The Worker (Agent Backend)

worker/index.ts — a Cloudflare Worker that is the only thing holding API keys. The browser never talks to Cerebras/OpenRouter/Gemini directly; every model call goes through here.

Responsibilities

  1. Inject API keys from Worker secrets — never shipped to the browser.
  2. Resolve the provider → an AI SDK model (Cerebras/OpenRouter/NVIDIA NIM via @ai-sdk/openai-compatible, Gemini via @ai-sdk/google). OpenRouter and NVIDIA are interchangeable GPU-hosted challengers, selectable per-run from the lobby.
  3. Run streamObject + Zod so the model emits schema-validated JSON while still streaming — preserving the live tokens/sec speedometer.
  4. Re-wrap the JSON deltas as OpenAI-shaped SSE so the client streaming code works unchanged.

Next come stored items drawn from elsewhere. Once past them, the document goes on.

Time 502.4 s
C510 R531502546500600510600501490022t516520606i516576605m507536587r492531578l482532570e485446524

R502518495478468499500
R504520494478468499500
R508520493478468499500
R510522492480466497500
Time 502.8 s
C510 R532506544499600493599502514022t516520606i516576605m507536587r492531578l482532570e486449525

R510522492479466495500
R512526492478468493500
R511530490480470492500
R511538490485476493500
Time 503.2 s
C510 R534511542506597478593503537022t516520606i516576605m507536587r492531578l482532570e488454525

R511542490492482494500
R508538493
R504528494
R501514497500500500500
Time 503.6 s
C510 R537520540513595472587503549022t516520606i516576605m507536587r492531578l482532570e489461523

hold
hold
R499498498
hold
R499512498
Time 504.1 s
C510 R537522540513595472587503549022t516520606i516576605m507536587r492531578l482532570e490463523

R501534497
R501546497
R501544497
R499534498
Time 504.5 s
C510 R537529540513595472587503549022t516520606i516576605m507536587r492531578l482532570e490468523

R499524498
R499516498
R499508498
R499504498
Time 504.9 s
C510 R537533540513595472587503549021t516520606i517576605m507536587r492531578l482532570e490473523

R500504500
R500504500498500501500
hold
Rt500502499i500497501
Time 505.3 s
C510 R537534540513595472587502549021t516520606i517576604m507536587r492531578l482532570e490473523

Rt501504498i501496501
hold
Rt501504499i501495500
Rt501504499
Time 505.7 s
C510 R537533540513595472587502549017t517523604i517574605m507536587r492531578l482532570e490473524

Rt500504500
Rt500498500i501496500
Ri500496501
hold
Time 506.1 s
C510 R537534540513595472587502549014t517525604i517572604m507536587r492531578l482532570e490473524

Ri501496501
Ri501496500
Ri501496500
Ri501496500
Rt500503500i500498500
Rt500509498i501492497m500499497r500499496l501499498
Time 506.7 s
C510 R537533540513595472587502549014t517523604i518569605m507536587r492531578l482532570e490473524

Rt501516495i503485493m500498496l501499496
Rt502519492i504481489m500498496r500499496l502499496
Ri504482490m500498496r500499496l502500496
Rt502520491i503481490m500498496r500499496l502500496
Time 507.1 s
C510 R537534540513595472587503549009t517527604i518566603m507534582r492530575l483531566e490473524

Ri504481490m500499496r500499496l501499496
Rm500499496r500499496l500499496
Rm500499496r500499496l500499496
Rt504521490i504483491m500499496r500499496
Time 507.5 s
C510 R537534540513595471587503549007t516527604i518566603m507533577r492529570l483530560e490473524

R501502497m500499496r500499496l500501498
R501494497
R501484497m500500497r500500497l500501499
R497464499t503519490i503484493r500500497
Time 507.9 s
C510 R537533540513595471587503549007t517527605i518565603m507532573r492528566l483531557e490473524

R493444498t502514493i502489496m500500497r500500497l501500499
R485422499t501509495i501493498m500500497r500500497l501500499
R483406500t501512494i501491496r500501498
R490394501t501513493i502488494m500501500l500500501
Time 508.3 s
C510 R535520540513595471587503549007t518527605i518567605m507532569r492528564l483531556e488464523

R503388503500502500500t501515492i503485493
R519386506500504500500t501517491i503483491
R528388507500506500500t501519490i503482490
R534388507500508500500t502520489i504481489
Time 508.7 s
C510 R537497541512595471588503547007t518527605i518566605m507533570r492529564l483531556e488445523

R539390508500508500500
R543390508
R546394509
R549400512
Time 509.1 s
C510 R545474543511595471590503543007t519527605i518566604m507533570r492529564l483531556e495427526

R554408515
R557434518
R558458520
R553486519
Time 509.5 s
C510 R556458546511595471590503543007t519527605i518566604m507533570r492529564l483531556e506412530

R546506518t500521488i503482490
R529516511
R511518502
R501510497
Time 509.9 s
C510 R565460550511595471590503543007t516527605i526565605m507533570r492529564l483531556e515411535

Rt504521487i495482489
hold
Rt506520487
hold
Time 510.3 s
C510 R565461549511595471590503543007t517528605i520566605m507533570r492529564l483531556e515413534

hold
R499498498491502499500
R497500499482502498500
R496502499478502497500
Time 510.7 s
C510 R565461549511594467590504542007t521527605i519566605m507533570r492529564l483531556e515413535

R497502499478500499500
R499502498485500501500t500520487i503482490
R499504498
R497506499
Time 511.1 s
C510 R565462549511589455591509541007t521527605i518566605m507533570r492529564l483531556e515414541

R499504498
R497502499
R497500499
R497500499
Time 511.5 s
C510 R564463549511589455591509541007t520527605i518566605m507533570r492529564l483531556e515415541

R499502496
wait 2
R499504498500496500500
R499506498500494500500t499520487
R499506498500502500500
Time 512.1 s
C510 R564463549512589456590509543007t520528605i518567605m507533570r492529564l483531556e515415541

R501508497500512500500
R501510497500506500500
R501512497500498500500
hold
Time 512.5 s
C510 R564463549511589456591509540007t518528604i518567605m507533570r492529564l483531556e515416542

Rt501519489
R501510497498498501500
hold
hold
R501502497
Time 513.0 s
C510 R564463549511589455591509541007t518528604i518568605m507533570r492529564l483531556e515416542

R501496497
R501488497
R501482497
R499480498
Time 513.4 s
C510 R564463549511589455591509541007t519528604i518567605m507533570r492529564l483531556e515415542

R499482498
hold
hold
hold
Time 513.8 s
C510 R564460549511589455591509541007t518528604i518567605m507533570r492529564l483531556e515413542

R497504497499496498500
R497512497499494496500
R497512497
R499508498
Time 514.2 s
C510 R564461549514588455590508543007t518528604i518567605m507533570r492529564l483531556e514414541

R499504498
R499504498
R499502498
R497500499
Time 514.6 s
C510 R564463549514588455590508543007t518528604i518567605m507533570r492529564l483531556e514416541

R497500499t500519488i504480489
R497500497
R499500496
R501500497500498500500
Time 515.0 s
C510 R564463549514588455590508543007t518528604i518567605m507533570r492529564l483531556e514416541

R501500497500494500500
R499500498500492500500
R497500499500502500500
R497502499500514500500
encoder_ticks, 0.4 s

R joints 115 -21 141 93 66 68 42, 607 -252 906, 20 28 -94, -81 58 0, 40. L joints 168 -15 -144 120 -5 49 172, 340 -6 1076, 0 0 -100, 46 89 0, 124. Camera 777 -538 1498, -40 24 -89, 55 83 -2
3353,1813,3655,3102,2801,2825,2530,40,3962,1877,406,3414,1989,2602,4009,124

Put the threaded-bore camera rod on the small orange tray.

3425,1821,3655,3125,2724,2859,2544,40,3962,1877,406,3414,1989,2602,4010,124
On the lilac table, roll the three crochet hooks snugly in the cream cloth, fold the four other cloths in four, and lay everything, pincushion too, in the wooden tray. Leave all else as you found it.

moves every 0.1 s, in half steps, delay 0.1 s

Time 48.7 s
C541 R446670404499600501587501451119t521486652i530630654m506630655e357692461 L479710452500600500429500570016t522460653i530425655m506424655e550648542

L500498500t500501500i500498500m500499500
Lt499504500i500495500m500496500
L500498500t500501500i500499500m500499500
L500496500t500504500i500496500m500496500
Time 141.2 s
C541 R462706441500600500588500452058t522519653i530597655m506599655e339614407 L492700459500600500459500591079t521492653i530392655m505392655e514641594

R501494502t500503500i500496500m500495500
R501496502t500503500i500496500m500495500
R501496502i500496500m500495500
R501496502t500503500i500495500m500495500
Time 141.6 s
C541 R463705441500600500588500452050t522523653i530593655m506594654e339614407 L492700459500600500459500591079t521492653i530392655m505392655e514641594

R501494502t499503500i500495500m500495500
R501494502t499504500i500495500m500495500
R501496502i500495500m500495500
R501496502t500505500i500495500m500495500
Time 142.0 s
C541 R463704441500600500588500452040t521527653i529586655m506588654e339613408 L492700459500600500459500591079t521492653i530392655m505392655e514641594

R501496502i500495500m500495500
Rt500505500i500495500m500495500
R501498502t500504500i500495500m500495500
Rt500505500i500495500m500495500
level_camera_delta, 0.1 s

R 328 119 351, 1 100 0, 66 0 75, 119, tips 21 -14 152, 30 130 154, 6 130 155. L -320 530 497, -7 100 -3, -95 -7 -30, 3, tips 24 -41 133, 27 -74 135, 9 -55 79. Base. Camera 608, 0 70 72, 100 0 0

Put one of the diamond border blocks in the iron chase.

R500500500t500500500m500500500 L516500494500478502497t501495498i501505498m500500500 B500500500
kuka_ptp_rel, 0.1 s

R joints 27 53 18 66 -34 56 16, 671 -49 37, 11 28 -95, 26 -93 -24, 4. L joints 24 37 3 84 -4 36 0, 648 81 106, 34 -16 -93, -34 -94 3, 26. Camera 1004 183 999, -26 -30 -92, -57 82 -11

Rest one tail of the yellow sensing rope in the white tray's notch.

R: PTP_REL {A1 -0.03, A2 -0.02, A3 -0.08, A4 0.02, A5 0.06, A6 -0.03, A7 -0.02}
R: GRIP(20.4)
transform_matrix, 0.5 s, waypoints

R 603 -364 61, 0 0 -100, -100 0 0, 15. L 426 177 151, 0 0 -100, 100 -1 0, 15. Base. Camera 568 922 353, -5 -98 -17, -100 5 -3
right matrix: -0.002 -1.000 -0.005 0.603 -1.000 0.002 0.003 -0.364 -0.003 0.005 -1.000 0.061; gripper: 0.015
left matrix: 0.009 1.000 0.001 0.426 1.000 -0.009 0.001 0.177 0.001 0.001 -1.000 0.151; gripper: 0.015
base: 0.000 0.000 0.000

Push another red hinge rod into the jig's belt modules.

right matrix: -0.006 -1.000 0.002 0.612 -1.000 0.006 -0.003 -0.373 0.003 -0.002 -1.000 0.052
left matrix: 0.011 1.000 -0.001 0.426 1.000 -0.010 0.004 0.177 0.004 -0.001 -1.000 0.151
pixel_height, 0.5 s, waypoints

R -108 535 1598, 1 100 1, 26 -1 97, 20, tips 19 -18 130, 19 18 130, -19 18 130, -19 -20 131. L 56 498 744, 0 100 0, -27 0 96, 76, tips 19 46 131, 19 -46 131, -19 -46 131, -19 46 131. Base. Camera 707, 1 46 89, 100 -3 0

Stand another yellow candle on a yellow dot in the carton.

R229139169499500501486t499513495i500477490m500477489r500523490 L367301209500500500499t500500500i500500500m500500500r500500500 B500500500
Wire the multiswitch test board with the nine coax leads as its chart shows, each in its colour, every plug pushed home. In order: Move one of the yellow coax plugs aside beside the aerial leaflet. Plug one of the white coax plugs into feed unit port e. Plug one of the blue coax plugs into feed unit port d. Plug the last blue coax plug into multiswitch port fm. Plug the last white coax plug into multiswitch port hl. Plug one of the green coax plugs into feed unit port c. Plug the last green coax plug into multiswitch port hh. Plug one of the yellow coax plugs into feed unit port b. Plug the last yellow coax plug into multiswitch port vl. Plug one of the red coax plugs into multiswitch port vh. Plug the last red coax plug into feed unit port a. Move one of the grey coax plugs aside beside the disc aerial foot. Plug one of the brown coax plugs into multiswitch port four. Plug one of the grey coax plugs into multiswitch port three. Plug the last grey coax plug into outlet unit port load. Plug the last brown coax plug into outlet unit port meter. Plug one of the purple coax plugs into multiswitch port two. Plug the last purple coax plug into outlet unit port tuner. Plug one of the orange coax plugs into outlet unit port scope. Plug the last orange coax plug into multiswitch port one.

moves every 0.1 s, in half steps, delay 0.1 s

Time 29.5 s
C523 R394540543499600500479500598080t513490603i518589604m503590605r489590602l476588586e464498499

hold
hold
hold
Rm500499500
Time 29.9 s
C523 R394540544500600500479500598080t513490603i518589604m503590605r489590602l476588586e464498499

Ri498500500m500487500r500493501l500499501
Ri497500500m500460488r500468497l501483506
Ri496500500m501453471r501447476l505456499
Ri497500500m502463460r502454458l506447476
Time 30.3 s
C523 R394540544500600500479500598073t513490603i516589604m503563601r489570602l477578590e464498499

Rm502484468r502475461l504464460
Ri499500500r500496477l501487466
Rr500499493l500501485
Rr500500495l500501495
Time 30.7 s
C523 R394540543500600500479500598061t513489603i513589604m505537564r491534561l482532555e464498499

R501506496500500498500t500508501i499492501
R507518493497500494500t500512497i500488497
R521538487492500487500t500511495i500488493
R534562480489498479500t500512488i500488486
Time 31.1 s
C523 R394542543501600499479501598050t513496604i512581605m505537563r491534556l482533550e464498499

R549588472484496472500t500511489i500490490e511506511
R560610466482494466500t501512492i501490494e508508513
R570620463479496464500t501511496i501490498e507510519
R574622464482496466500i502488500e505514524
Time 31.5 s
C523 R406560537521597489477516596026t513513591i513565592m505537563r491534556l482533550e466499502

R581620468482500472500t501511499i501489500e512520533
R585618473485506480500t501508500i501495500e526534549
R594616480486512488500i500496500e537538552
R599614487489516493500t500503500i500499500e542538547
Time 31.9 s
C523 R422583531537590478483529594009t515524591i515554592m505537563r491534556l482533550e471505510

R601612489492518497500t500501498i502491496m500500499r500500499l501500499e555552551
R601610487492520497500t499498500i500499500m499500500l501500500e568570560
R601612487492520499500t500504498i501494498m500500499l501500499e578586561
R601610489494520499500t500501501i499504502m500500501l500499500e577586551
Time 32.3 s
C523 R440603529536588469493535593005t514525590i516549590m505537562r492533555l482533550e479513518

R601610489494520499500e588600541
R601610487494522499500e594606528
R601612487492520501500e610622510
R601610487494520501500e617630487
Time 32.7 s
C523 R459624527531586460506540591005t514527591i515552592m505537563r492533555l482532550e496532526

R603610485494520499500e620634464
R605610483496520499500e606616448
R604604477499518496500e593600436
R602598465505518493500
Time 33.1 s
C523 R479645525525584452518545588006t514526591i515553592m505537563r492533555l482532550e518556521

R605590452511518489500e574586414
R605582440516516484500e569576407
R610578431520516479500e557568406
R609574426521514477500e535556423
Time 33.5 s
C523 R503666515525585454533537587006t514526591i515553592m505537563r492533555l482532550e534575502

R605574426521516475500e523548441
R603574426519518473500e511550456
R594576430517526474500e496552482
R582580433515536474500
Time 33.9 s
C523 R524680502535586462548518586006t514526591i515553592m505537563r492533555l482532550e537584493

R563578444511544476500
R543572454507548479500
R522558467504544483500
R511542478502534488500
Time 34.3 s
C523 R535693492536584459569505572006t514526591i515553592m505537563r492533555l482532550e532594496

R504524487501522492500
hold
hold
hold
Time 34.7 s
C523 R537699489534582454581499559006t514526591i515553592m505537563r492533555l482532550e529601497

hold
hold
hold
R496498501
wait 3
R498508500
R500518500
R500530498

One symmetric code path for all three providers = a fair race.

Endpoints

RouteMethodPurpose
/api/healthGETliveness probe
/api/configGETwhich providers are wired (readiness booleans + model ids + a placeholder flag per provider — never keys)
/api/chatPOSTrun one agent step via streamObject, stream back as SSE

How /api/chat works

The request body carries the schema identity:

{ "provider": "gemini", "role": "worker", "taskTypeId": "label-parse",
"messages": [...], "temperature": 0.2, "max_tokens": 512 }

The Worker:

  1. Validates provider (cerebras | openrouter | nvidia | gemini) and role.
  2. Validates messages against a Zod schema — roles constrained to system|user, and image_url.url must be a data: URL or an allowlisted asset host. (This closes the SSRF vector where the provider would fetch an arbitrary URL server-side.)
  3. Resolves the schema by (role, taskTypeId) — workers key off the task id; router/checker/escalation have fixed schemas.
  4. Builds the model via buildModel(env, provider, modelOverride).
  5. Transforms the messages with toModelMessages() — the system prompt is lifted out of the array and passed via the system option (the AI SDK rejects a role:'system' message), and OpenAI-style {type:'image_url'} parts are converted to the SDK's {type:'image', image} shape. Without this every live call fails prompt standardization.
  6. Calls streamObject({ model, schema, system, messages, temperature, maxOutputTokens }) and pipes its textStream through wrapStreamAsSse(), which emits data: {choices:[{delta:{content}}]} frames + data: [DONE].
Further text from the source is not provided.